Nasrina Bargzie, the director of Muslim and Arab American outreach for Harris’ campaign, told NBC News in a statement that Harris is committed to earning every vote and has been “steadfast in her support” of these communities throughout her career.
Meanwhile, Brian Hughes, a senior adviser for Trump’s campaign, criticized the Biden-Harris administration’s policies for sowing “chaos” in the Middle East, saying that only Trump would restore “peace and stability.”
Yet, Trump’s track record includes the controversial Muslim travel ban and his veto of a bill to end America’s involvement in the war in Yemen. He has also pledged unwavering support for Israel, saying President Joe Biden should let it “finish the job” and calling him “a Palestinian,” seemingly as a slur.
Third-party dilemma
On Ford Road stands the Islamic Center of America, sandwiched between the St. Sarkis Apostolic Armenian Church and the St. Clement of Ohrid Orthodox Church.

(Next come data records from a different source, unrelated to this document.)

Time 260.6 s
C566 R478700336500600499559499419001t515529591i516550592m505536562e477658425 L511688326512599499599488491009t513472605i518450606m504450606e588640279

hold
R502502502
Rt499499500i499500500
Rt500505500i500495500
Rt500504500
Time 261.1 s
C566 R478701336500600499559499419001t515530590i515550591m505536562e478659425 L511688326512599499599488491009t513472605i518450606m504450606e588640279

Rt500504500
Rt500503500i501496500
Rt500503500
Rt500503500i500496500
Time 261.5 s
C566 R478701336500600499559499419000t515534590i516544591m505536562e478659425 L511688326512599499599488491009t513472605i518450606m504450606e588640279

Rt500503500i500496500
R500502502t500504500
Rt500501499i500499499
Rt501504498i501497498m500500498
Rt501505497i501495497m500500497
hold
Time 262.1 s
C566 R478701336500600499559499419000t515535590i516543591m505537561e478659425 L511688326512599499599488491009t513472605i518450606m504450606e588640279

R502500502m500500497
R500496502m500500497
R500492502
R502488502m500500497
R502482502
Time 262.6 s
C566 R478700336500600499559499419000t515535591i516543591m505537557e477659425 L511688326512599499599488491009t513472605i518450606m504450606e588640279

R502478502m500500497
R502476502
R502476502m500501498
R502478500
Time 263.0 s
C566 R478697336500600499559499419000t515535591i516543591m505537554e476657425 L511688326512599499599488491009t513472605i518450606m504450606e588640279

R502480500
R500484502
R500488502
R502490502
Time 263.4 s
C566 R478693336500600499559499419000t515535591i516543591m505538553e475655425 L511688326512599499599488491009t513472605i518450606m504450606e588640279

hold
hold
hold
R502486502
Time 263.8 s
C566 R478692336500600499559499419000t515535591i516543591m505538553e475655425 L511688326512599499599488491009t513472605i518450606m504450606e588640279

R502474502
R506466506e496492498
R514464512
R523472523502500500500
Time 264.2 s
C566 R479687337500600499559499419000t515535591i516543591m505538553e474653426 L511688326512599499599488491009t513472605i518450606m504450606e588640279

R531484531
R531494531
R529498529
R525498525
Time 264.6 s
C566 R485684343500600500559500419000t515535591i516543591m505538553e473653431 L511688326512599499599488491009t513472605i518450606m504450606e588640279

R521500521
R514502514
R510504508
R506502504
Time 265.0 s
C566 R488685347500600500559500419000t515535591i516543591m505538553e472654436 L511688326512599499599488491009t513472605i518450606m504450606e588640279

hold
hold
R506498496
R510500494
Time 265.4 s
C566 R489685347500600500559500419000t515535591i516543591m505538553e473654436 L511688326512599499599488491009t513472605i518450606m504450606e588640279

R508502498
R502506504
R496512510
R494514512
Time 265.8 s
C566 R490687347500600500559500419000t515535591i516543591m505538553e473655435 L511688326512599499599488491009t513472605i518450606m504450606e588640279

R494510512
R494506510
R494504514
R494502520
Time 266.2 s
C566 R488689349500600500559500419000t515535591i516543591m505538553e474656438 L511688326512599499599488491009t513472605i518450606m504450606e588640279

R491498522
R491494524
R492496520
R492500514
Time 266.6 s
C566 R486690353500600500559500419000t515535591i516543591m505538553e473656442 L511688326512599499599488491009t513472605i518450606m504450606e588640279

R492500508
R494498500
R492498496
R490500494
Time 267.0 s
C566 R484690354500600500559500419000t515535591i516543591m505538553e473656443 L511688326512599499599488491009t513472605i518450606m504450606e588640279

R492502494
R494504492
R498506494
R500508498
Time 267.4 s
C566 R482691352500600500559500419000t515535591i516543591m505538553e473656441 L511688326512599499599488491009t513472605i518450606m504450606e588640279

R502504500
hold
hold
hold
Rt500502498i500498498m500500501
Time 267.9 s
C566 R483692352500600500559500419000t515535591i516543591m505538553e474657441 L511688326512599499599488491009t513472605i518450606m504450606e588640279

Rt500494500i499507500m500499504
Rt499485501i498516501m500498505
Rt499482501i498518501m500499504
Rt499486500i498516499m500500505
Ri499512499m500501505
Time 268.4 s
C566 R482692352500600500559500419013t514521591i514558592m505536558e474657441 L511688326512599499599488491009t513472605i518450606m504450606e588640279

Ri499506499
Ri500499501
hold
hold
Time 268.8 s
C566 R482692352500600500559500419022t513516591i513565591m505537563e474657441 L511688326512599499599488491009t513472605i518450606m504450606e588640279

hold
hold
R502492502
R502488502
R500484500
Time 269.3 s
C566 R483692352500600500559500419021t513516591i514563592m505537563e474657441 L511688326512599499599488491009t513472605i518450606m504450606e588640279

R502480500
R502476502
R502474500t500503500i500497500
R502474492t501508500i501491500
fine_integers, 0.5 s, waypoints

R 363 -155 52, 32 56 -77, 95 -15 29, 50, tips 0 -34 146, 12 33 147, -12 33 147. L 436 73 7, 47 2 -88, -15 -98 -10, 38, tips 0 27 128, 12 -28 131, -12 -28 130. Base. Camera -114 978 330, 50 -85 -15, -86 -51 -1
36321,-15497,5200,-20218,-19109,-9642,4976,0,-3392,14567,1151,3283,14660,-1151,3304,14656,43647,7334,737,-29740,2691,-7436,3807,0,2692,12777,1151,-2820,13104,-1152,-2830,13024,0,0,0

As congregants packed into the Islamic center’s prayer room for Jummah, or Friday prayer, the Green Party’s Jill Stein waited in an adjacent room, ready to plead her case to them.
The Green Party has called for “an end to ethnic cleansing of Palestinians” and “the occupation by Israel of Gaza” and the West Bank, Stein said.
“It’s about time that our political parties pay attention, not only to the Arab American community, but to the American people, who are also being hurt by this economy of endless war,” Stein told NBC News.
Stein’s stance on Gaza resonates with young voters such as Palestinian American Zayed Saleem, 18, who believes that the Green Party is a viable alternative to the mainstream candidates.
“I don’t believe in giving either of them (Harris and Trump) power,” he said. “I think if every single person decided they’re not going to give power to either of the two, and they decided to give power to the third party, that’s when our voices will be heard.”
While her policies appeal to many Arab Americans, some question whether Stein, who has already lost two presidential races, in 2012 and 2016, stands any realistic chance of challenging the well-heeled campaigns of Harris and Trump.
Married couple Ayan Ajeen, 26, and Arhum Arshad, 28, are considering voting for Stein as protest.
“It’s either third party or not at all,” Arshad said. “It’s more so just voting for anybody but the two parties. In my rationale, it’s letting them know, ‘You lost this vote.’”
Ajeen, who is Palestinian American, said she doesn’t trust Harris’ expressions of sympathy for the people of Gaza because she believes the vice president is complicit in their suffering as a key member of Biden’s administration.
“If she wanted to do something about it, she would have done it by now,” Ajeen said. “I’m not going to be the one that helps put someone in office that’s going to continue killing my people overseas.”
Some Arab Dearborners are considering a vote for Trump this November.
While working at his family’s men’s fashion store on Michigan Avenue, Amar Shohatee, 21, told NBC News he’s undecided, but he leans toward Trump, noting the absence of new wars during his term.
“On Trump’s end, he’s already been in office — we saw how he is, he’s not all bad,” Shohatee, a Yemeni American, said. “If I had to vote for one of them — Kamala or Trump — it’ll be most likely Trump.”
With the elections just weeks away, panelists at ArabCon, including the activist Sarsour, encouraged the community to stay engaged.
“Don’t forfeit your right to participate in democracy,” Sarsour said. “Go out to the polls, vote for candidates who align with your values. Vote your conscience.